1 2 Previous Next 17 Replies Latest reply on Feb 7, 2018 4:33 AM by James Wyatt

    Building An SI Based On The Registry Key

    James Wyatt

      Good Afternoon,

       

      I'm trying to build a software instance based on the existence of a registry key. This is part of some security work for the Spectre/Meltdown issue. I think it would have been just as easy to script something in powershell, but hey. So far I have the below. It uploads fine but when scanning a test server it doesn't seem to create the expected SI. I can confirm that the target server does indeed have the key outlined in the tpl.

       

      First things first I guess.

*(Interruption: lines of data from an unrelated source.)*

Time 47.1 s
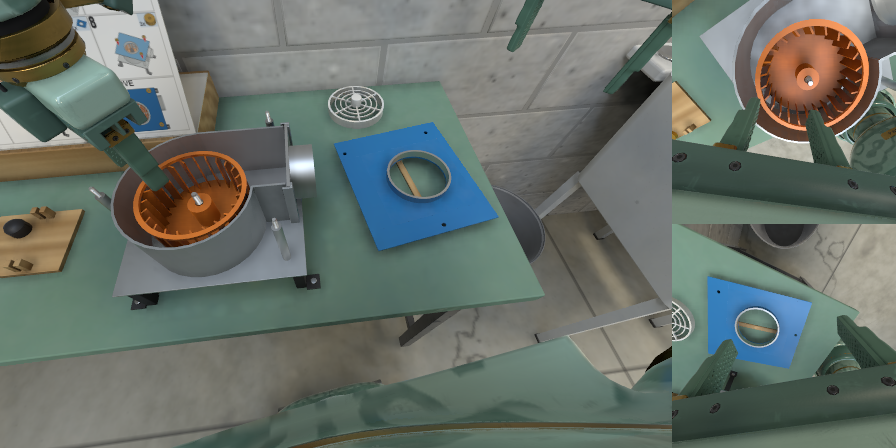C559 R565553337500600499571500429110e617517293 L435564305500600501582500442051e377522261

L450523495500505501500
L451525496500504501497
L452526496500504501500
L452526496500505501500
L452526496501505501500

Since this is the first time I'm identifying reg keys and there doesn't seem to be an example tpl for this. I think it could be my code that's at fault. Would someone be kind enough to look over the below and see if it looks ok?

       

      Best Regards,

       

      James

       

       

       

       

       

      tpl 1.6 module McAfee_Spectre_Meltdown_Vulnerability_Registry_Key;

       

      metadata

      origin := 'Security Request';

      tree_path := "James Wyatt", "McAfee_Spectre_Meltdown_Vulnerability_Registry_Key";

      products := "McAfee Spectre/Meltdown Registry Key";

      publishers := "James Wyatt";

      end metadata;

       

      pattern McAfee_Spectre_Meltdown_Vulnerability_Registry_Key 1.0

        """

        This pattern will attempt to identify the registry key that McAfee creates to tell Windows that it is safe to install patches relating to the Spectre / Meltdown vulnerabilities.

        """

       

         metadata

               publishers := 'McAfee';

               categories := 'Spectre Meltdown Vulnerability Registry Key';

        end metadata;

       

        overview

          tags McAfee, Spectre, Meltdown, Vulnerability, Registry, Key;

        end overview;

       

        triggers

          on host := Host created, confirmed where os_type = "Windows";

        end triggers;

       

        body

          reg_query := discovery.registryKey(host, raw "HKEY_LOCAL_MACHINE\SOFTWARE\Microsoft\Windows\CurrentVersion\QualityCompat");

          if reg_query and reg_query.value and reg_query.value = 'cadca5fe-87d3-4b96-b7fb-a231484277cc' then

                  

                   hosting_node := related.host(host);

              

                   model.SoftwareInstance(

                   key := 'McAfee Spectre/Meltdown Registry Key' + '/%hosting_node.key%',

                   type := 'McAfee Spectre/Meltdown Registry Key',

                   name := 'McAfee Spectre/Meltdown Registry Key' + ' on %hosting_node.name%',

                   short_name := 'McAfee Spectre/Meltdown Registry Key'

               );

          end if;

       

        end body;

       

      end pattern;

        • 1. Re: Building An SI Based On The Registry Key
          Shane Smith

          Looks like you have the host node and created the software instance but haven't related them to each other.

           

          si_node := model.SoftwareInstance(

                                 key := 'McAfee Spectre/Meltdown Registry Key' + '/%hosting_node.key%',

                                 type := 'McAfee Spectre/Meltdown Registry Key',

                                 name := 'McAfee Spectre/Meltdown Registry Key' + ' on %hosting_node.name%',

                                 short_name := 'McAfee Spectre/Meltdown Registry Key');

           

          And then you have to create the relation between the si_node and the hosting_node.

           

          See examples at:  Model functions - BMC Discovery 11.0 - BMC Documentation

           

          log.debug(<text>); can help debugging as well.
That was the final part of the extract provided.